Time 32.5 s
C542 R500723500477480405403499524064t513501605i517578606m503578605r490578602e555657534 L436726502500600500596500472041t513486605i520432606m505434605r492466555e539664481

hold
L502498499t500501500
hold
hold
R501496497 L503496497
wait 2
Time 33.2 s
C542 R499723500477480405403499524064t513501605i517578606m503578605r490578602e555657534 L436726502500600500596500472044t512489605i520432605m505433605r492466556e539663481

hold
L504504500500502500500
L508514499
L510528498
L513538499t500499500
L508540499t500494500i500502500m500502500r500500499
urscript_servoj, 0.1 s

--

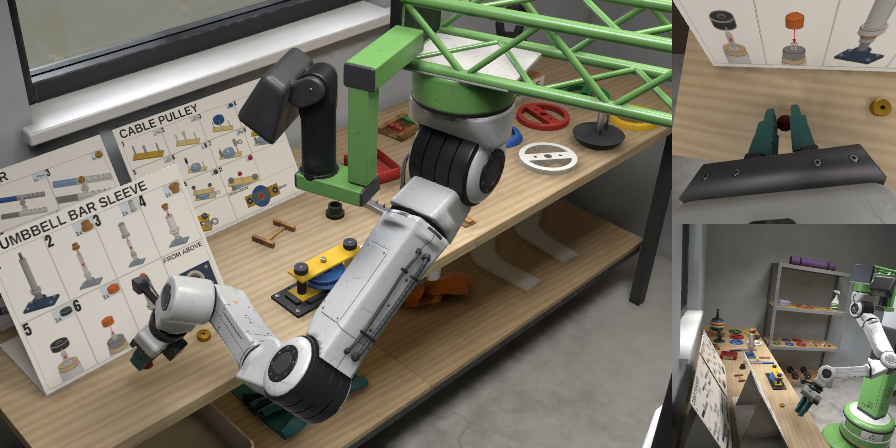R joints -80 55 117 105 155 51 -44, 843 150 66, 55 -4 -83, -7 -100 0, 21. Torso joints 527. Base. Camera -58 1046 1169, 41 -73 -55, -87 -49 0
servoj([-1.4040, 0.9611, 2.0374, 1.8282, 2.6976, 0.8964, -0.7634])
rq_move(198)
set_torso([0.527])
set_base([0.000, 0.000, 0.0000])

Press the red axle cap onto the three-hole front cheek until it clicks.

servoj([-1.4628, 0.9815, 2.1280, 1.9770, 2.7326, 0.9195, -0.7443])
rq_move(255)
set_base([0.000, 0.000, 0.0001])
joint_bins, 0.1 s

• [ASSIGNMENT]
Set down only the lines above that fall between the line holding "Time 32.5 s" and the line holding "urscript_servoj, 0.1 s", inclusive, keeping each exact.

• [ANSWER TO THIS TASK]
Time 32.5 s
C542 R500723500477480405403499524064t513501605i517578606m503578605r490578602e555657534 L436726502500600500596500472041t513486605i520432606m505434605r492466555e539664481

hold
L502498499t500501500
hold
hold
R501496497 L503496497
wait 2
Time 33.2 s
C542 R499723500477480405403499524064t513501605i517578606m503578605r490578602e555657534 L436726502500600500596500472044t512489605i520432605m505433605r492466556e539663481

hold
L504504500500502500500
L508514499
L510528498
L513538499t500499500
L508540499t500494500i500502500m500502500r500500499
urscript_servoj, 0.1 s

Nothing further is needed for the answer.